The plaintiff was the biological mother and beneficiary of the deceased's estate. Since 2007, the deceased had been a customer of the second defendant, the second defendant being an employee of the first defendant (PT. Bank Sumut Syariah Cabang Padangsidempuan). The deceased had always met his credit repayment obligations to the first defendant. On 26 April 2011, the deceased executed a musyarakah financing agreement with the first and second defendants to obtain IDR 700 million in additional capital for a term of 12 months, leveraging two properties. The co-defendants (also beneficiaries) had also drafted a written statement on 26 April 2011 which, principally, stated that if something ever happened to the deceased and his life insurance had not cleared to cover his financial obligations, that his beneficiaries would not sue the first defendant, and all finances owing would be repaid by his beneficiaries. On 13 July 2011, the deceased passed away due to illness.
The plaintiff submitted that she strongly objected to the third (and final) written reminder from the first and second defendants on 22 May 2012, pursuant to which the first and second defendants sought a repayment of of IDR 752 million. The first and second defendants granted the plaintiff a time allowance given the circumstances, but maintained that if the debt had not been repaid by 25 June 2012, they would have the fourth defendant auction the two properties.
The plaintiff submitted that, pursuant to clause 2 of the agreement, as the deceased's beneficiary, she was not obligated to bear the cost of the agreement. Therefore, the plaintiff requested, among other things, that the court invalidate or postpone the auctioning of the properties, at least until the court had passed judgment. Moreover, that the plaintiff and three co-defendants, as beneficiaries, be released from any financial obligations stemming from the musyarakah agreement, and that the written statement providing the first defendant with immunity, and compelling the deceased's beneficiaries to repay his debts, be declared null and void.

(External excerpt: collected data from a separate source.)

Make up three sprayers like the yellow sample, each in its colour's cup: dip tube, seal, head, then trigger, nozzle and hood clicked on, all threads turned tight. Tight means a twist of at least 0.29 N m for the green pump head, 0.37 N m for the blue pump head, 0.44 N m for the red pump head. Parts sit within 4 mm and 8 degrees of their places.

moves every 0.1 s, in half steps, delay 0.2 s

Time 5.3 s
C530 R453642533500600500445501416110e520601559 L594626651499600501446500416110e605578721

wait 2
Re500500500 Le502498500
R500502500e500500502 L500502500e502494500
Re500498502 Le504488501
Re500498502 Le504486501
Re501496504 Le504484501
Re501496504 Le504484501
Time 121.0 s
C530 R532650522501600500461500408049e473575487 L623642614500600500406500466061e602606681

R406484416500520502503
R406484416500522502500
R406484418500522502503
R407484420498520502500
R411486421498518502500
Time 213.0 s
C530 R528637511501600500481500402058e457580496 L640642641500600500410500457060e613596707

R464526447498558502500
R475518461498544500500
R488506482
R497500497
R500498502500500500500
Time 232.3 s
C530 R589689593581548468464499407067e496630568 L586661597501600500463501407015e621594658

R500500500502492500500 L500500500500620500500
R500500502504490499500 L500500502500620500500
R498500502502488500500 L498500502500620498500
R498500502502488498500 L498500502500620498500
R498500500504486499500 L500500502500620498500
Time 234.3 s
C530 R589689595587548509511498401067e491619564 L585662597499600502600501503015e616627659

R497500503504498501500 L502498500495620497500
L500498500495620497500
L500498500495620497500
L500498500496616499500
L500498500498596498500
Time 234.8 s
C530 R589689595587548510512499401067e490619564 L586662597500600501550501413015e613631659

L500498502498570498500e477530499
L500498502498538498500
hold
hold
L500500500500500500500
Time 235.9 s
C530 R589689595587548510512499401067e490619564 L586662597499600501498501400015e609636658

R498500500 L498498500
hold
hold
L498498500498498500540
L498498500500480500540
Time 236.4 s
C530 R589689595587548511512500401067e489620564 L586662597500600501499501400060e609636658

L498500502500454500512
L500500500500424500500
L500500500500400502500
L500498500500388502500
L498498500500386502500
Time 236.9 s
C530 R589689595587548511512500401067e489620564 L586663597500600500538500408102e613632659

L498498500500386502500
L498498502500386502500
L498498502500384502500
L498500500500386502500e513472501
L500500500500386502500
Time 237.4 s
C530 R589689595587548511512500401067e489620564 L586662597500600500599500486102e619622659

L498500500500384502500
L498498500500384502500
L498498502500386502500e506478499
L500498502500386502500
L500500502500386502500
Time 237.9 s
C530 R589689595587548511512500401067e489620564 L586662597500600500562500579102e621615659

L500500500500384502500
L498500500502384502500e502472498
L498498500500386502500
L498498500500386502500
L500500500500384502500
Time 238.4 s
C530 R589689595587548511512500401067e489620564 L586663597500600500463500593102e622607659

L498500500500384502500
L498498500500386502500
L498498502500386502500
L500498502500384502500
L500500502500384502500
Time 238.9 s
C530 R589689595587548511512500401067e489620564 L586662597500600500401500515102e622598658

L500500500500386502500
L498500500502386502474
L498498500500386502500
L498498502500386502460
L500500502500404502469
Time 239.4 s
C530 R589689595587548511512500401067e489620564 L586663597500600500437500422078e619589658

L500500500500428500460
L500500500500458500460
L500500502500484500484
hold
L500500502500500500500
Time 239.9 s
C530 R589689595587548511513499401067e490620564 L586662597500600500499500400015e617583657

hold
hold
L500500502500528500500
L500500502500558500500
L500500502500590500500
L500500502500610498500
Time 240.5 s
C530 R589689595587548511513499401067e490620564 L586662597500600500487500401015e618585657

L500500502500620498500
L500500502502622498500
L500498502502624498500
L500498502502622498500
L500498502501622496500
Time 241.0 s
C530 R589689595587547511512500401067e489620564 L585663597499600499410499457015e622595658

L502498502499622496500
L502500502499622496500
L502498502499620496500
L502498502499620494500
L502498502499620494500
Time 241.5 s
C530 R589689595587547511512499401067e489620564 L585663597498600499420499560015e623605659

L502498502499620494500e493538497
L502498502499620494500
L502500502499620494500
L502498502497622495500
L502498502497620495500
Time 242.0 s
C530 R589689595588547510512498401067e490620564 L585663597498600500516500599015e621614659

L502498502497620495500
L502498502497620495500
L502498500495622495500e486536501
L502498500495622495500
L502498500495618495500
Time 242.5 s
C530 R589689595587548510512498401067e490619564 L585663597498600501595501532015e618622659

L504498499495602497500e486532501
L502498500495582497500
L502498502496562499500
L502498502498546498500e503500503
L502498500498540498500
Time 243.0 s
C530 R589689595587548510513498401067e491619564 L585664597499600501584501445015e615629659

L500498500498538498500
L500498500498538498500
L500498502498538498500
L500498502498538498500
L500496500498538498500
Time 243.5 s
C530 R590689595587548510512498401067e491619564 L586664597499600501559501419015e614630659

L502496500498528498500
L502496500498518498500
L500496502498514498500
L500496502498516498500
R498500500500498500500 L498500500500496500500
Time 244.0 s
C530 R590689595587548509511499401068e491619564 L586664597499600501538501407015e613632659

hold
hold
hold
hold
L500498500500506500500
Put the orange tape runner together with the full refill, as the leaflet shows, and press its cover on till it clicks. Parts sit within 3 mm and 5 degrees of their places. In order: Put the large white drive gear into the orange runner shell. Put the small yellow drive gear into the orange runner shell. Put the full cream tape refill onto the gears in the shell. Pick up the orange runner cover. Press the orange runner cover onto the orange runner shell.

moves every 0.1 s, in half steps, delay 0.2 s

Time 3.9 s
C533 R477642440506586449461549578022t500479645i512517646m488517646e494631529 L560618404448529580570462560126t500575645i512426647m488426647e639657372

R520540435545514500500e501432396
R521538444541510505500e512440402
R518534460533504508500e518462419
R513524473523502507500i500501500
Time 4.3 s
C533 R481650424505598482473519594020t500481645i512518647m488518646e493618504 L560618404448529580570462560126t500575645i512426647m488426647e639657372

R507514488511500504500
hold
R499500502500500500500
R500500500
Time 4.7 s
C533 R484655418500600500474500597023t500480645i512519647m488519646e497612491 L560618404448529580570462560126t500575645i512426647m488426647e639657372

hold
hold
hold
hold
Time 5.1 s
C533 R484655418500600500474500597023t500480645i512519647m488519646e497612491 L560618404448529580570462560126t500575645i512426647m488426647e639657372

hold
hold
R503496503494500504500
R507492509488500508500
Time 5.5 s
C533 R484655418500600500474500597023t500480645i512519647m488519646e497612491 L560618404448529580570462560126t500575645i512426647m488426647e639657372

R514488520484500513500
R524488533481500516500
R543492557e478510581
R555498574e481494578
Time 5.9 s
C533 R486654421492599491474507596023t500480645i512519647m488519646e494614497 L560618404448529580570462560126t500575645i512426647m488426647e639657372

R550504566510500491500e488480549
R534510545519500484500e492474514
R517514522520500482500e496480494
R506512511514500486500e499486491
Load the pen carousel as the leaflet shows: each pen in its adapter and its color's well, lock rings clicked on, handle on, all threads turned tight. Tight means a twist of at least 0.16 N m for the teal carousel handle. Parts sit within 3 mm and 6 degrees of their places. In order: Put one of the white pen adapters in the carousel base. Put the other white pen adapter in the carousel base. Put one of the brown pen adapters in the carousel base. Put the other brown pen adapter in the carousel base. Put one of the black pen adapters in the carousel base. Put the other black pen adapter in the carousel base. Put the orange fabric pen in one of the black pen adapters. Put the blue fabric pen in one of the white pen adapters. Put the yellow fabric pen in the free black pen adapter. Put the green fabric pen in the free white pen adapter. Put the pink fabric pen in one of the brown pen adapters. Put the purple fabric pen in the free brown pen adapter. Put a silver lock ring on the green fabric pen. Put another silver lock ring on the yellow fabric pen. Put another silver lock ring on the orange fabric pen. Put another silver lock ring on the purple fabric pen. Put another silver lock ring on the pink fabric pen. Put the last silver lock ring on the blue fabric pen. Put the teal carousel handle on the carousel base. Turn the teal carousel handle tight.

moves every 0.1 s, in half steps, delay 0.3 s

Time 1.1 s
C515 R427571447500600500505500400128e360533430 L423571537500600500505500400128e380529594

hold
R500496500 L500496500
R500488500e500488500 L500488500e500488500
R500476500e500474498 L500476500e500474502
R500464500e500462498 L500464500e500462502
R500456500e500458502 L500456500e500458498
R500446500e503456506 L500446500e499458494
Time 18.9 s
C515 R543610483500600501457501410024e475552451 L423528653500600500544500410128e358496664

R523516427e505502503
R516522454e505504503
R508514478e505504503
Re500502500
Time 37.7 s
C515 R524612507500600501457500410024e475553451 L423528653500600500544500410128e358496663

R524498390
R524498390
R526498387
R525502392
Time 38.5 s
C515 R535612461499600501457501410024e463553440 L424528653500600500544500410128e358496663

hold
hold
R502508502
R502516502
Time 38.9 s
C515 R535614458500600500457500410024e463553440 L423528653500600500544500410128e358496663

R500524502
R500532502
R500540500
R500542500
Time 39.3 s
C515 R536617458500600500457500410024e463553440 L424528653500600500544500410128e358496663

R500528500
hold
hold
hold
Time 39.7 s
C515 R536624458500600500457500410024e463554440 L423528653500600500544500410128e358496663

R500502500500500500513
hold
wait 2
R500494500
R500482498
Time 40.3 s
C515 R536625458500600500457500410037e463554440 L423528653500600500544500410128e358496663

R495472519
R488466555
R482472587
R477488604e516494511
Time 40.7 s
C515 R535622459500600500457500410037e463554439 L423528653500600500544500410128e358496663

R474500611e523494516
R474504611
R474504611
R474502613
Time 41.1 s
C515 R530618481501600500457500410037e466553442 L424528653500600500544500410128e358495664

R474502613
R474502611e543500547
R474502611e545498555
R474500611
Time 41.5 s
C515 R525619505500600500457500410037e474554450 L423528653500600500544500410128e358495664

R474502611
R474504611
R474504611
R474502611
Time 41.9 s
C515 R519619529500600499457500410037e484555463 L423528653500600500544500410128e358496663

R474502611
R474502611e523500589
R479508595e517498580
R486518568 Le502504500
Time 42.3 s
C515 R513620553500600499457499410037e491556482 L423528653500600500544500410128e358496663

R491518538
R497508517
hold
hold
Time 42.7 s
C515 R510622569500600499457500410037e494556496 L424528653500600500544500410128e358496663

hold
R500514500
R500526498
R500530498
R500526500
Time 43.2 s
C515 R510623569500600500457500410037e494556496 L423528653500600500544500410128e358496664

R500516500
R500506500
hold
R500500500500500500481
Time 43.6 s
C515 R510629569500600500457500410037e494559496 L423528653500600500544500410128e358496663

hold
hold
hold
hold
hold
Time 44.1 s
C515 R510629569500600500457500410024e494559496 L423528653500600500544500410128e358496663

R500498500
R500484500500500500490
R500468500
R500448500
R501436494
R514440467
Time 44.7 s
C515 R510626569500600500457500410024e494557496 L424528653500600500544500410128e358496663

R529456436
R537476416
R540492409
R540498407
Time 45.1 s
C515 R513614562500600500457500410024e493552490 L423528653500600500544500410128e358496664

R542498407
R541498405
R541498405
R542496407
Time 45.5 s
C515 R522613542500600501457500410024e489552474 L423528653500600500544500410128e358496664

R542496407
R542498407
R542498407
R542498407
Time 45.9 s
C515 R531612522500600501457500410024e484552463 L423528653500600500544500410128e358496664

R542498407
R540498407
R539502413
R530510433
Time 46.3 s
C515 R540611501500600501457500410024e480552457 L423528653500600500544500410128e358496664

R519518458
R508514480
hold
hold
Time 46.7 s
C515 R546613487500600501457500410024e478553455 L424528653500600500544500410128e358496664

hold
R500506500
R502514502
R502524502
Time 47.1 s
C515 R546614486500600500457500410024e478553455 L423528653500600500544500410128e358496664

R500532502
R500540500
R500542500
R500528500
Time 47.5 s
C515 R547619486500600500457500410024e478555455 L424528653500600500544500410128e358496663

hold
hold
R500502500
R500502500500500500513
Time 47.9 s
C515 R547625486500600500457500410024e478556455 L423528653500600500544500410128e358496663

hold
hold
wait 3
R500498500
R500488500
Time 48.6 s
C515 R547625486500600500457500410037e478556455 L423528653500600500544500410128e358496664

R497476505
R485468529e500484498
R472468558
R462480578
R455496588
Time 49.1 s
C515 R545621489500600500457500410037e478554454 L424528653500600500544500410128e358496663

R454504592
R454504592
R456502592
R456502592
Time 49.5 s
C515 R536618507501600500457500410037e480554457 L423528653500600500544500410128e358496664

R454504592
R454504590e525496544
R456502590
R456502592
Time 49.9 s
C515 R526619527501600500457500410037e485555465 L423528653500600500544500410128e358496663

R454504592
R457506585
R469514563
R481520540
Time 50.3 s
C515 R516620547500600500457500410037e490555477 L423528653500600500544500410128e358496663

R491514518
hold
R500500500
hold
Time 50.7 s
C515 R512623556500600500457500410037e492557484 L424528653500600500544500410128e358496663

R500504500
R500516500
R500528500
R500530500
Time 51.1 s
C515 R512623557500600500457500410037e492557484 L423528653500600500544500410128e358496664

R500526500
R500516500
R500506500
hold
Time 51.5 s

The court acceded to the plaintiff's request to be absolved from financial responsibility with regards to the musyarakah agreement, and to return the two properties leveraged pursuant to the agreement to the plaintiff. It did so on the grounds that the first-third defendants should have had in place an insurance policy to cover themselves in the event the deceased passed away (which he had). The court also declared null and void the written statement.